[PATCH] D132186: Clang: Add a new flag Wmisnoinline for printing hot noinline functions

Archit Saxena via Phabricator via cfe-commits cfe-commits at lists.llvm.org
Thu Aug 25 14:37:10 PDT 2022


iamarchit123 added a comment.

In D132186#3741210 <https://reviews.llvm.org/D132186#3741210>, @paulkirth wrote:

> Hi, thanks for taking a look at this. Before we start an in-depth review, can you describe the deficiencies w/ the existing diagnostics, and why they don't meet your needs?
>
> Primarily, I'm a little skeptical if taking the same approach as MisExpect is the correct approach.
>
> Unlike `llvm.expect`, the `noinline` attribute is often used for correctness. I'm not sure it makes sense to warn about it in the same way as performance optimization. My experience may differ from the code bases you work in, but I cannot recall seeing a function annotated `noinline` for due to any kind of performance reason. The one exception I can think of being code marked as `cold` for outlining purposes, but those are usually inferred from profiles or are added due to other annotations. Do people do this for better i-cache performance or something?

I was under the impression that it was used for performance reasons and hot functions should not ideally be marked noinline. @modimo could you also pitch in on this? If not function entry count what other things could possibly indicate a false usage of noinline(if not the hotness)

> MisExpect diagnostics need to run a specific points during compilation to check the weights added by the `llvm.expect` intrinsic against the profile, so it can't be a separate pass, since e.g., LowerExpectIntrinsicPass and the PGO passes for instrumentation/sampling replace/remove that information. From what I can see this could be its own analysis pass, since you at most need to consult the function entry count.

This can be a separate pass but even I am using Cost Analysis to check noinline functions cost apart from function entry count, so it felt natural to integrate the noinline warning into inline cost analysis.

> Optimization remarks already exist for missed inlining opportunities. I'm unsure of the value in using a warning over the existing diagnostic in this case. In the case of `llvm.expect` intrinsics, it may be the result of an incorrect annotation, or a mis-annotated branch (i.e., marking a branch w/ `LIKELY` instead of `UNLIKELY`). In these cases, we'd like to signal to users a problem w/ the source code/annotation. I'm not sure that the same is true for `noinline` attributes. Is this something you want to use to fail builds? That was something we wanted to achieve for Fuchsia's CI, which is why `-Wmisexpect` exists as more than an optimization remark.

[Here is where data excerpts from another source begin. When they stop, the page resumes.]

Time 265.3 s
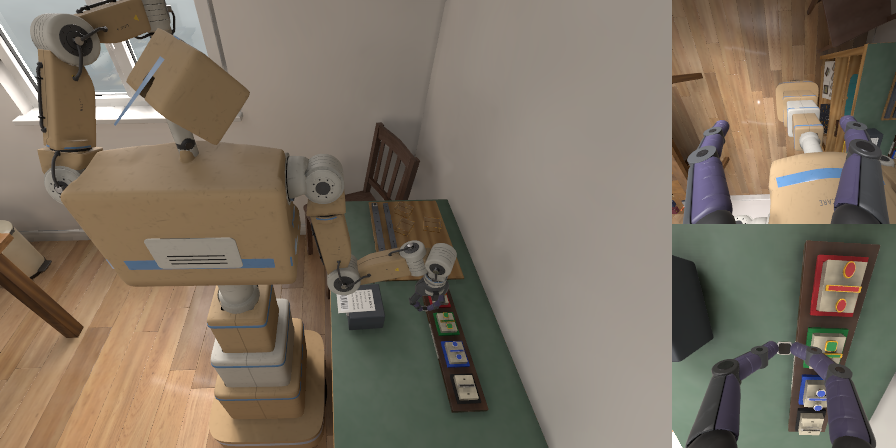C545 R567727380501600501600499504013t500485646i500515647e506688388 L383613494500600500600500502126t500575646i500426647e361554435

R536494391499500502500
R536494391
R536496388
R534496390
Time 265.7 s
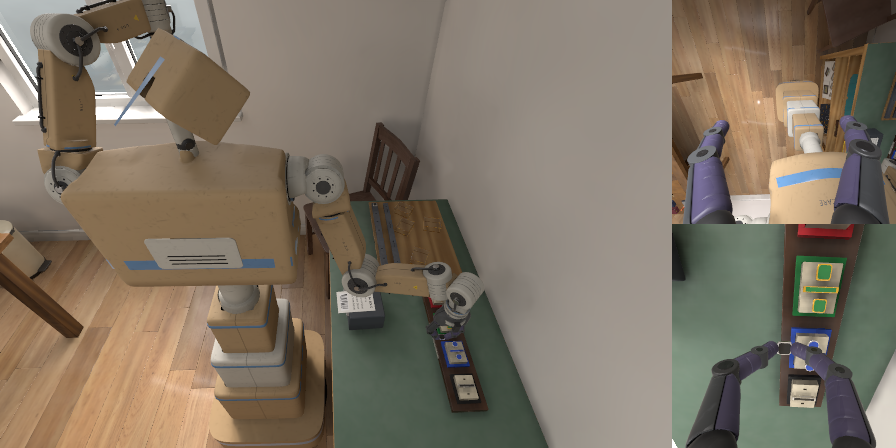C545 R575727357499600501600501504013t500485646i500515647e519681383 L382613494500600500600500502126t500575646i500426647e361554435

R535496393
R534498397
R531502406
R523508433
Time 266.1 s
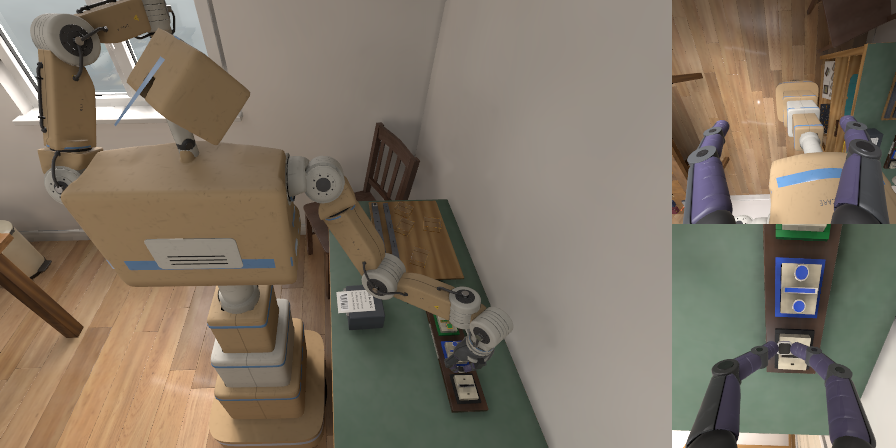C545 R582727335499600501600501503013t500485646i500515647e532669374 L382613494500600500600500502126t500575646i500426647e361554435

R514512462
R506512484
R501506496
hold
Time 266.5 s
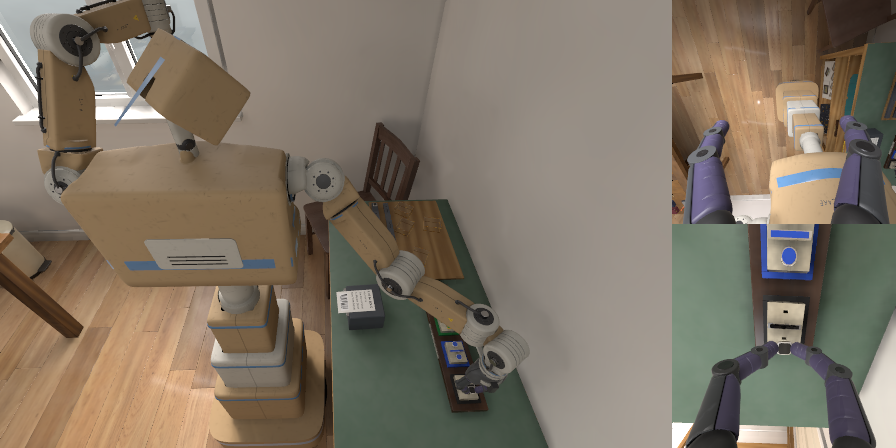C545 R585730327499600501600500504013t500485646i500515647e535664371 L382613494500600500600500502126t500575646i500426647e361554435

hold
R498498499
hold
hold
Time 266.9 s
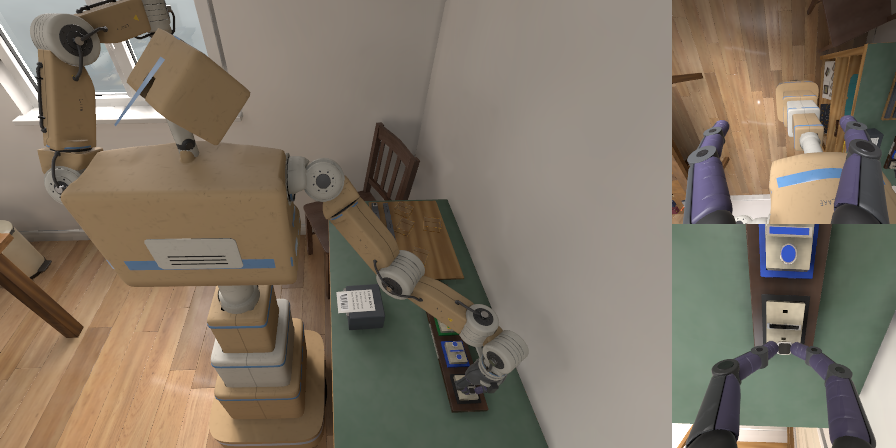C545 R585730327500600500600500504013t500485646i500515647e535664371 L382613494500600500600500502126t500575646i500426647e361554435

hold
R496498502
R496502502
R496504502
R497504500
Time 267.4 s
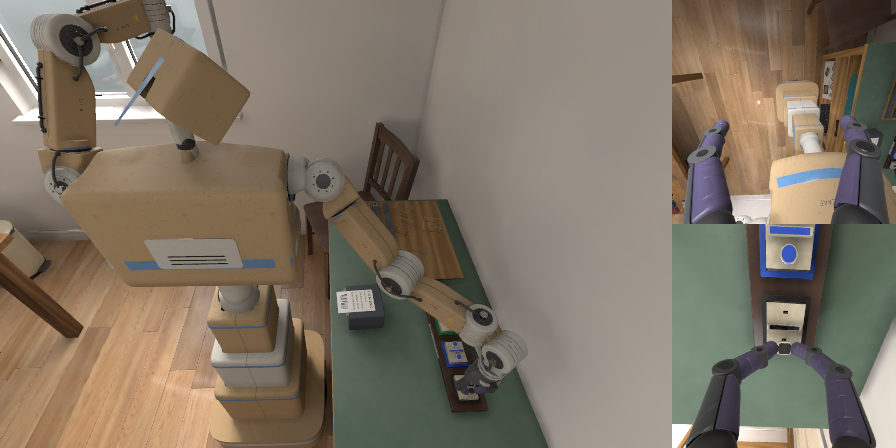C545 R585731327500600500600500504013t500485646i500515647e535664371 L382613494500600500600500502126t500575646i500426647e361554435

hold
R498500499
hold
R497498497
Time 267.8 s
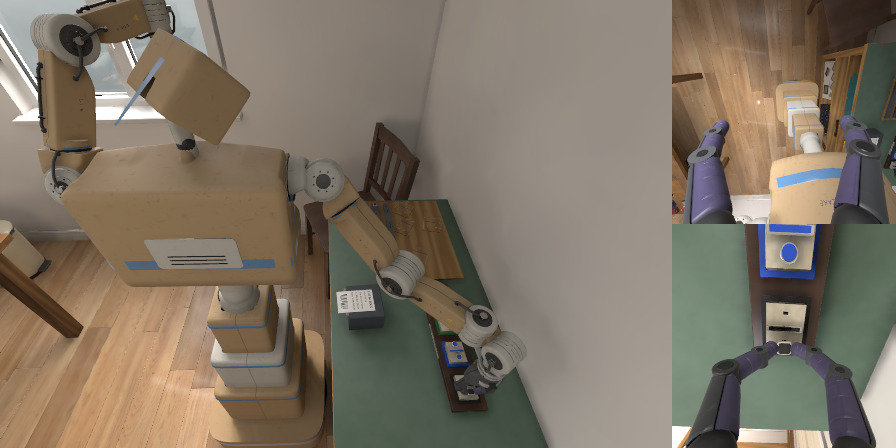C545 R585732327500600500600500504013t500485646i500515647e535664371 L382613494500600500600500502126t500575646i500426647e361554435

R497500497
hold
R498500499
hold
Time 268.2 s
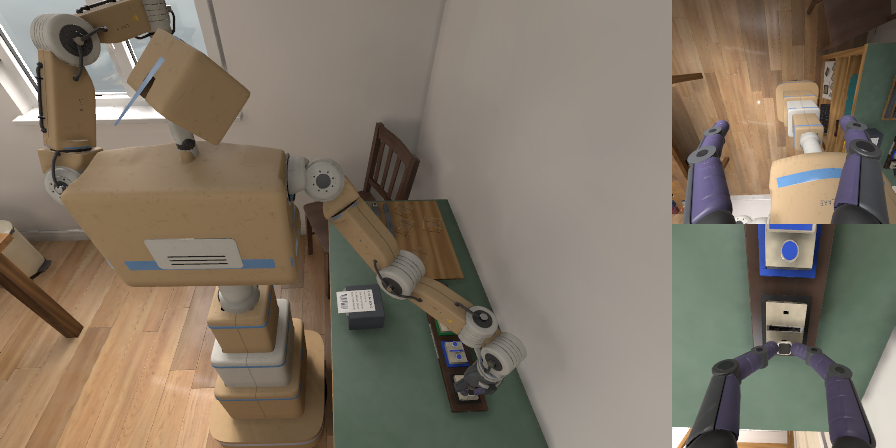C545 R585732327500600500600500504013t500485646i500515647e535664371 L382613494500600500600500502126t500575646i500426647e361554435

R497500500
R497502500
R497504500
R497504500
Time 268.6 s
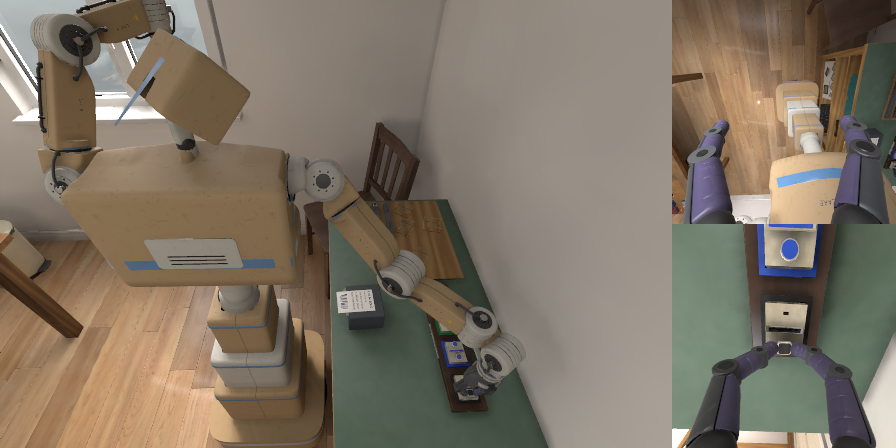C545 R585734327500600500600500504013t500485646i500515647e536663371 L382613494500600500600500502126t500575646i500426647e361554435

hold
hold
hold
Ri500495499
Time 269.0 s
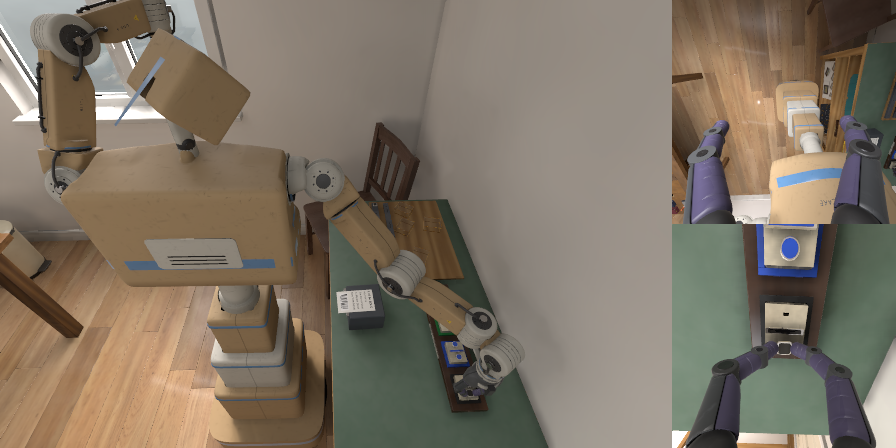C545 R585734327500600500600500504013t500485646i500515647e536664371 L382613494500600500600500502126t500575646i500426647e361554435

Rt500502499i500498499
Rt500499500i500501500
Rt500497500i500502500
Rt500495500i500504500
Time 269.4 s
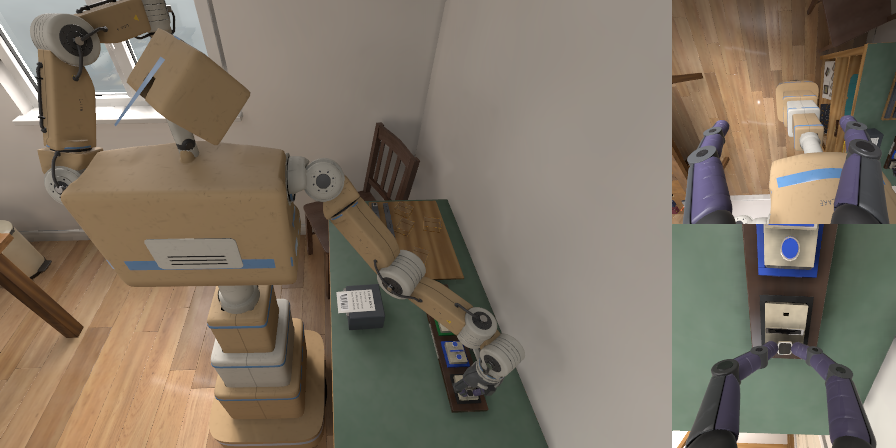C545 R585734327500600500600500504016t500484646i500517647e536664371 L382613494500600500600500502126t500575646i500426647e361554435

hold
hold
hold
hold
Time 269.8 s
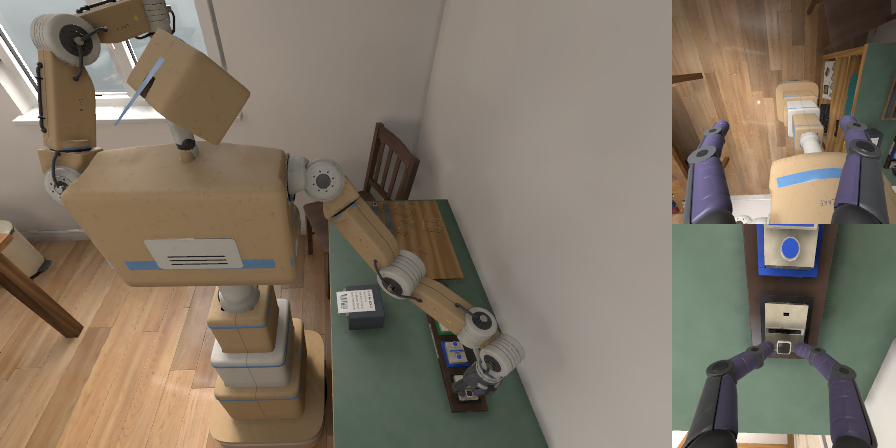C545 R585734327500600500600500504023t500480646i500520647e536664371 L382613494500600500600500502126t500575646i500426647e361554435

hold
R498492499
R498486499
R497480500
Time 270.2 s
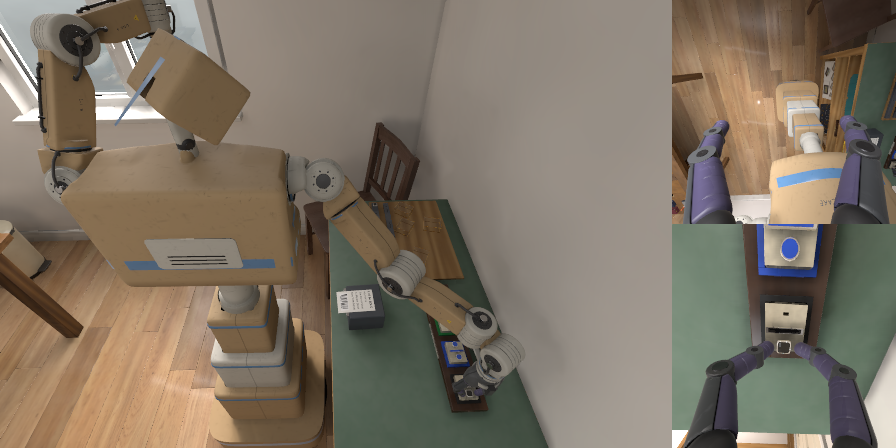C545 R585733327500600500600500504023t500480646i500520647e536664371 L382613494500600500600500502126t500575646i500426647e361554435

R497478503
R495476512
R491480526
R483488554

I think there is no Optimization remark emission for missed inlining opportunities for noinline functions as cost analysis is skipped for functions marked with noinline attribute. No we don't want any builds to fail with this. Our only aim to make this change is to emit a warning for functions which a user may have accidentally marked noinline but removing noinline attribute may give some performance benefits.

@modimo feel free to pitch in as well on this about concerns raised by @paulkirth and any changes I could make on this based on the comments.